Antibodies, small proteins produced by the immune system, can attach to and neutralize specific parts of the virus. As scientists continue to fight SARSCoV2, the virus that causes Covid19, a potential weapon is a synthetic antibody that binds to the virus’s peplomer and prevents the virus from invading human cells.
To develop a successful synthetic antibody, researchers need to understand exactly how this binding occurs. Proteins with a rugged 3D structure that contains many folds can stick together in millions of combinations, and it takes a very long time to find the right protein complex from the nearly myriad of candidates.
To streamline the process, MIT researchers have created a machine learning model that can directly predict the complex formed when two proteins bind to each other. Their technique is 80-500 times faster than state-of-the-art software techniques and often predicts protein structures that are close to those actually observed experimentally.
This technique may help scientists better understand some biological processes that involve protein interactions, such as DNA replication and repair. It also has the potential to speed up the process of developing new drugs.
“Deep learning is very good at capturing interactions between different proteins that are difficult for chemists and biologists to experimentally explain. Some of these interactions are very complex. People haven’t found a good way to express them. This deep learning model can learn these types of interactions from data, “said a postdoc at the MIT Institute for Computer Science and Artificial Intelligence (CSAIL).
Protein attachment
A model developed by researchers called Equidock focuses on rigid body docking. This happens when two proteins attach by rotating or translating in 3D space, but their shape does not compress or bend.
The model takes the 3D structures of the two proteins and transforms these structures into 3D graphics that can be processed by the neural network. Proteins are made up of chains of amino acids, each of which is represented by a node in the graph.
Researchers have integrated geometric knowledge into the model to understand how objects change when rotated or translated in 3D space. This model also has the mathematical knowledge to ensure that proteins adhere in the same way, no matter where they are in 3D space. This is how proteins dock to the human body.
Using this information, machine learning systems identify the atoms of two proteins that are most likely to interact and undergo a chemical reaction called a binding pocket point. Then use those points to bind the two proteins into one complex.
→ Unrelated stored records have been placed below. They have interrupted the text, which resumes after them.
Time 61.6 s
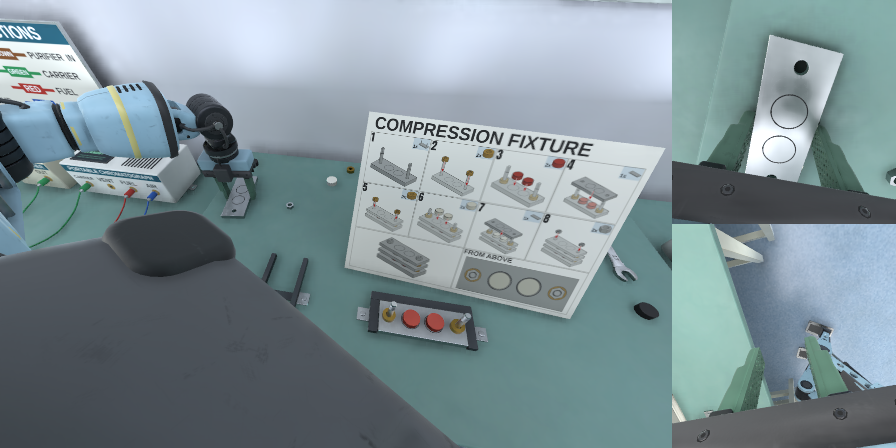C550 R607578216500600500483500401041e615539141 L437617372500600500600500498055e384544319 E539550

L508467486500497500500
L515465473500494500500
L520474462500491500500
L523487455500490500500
“Once we can understand from the proteins which parts are likely to be their binding pocket points, we get all the information we need to put the two proteins together. We found a set of these two points. Then you can understand how proteins are rotated and shifted so that one set fits into the other, “Ganea explains.
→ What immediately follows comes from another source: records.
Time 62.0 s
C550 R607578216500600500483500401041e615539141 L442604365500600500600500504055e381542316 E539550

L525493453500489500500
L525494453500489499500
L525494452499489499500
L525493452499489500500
One of the biggest challenges in building this model was overcoming the lack of training data. Gaine says it was especially important to incorporate geometric knowledge into Equidock, as there is very little experimental 3D data for proteins. Without these geometric constraints, the model can detect false correlations in the dataset.
Seconds vs. hours
After training the model, the researchers compared it to four software methods. Equidock can predict the final protein complex in 1-5 seconds. All base levels took much longer, from 10 minutes to over an hour.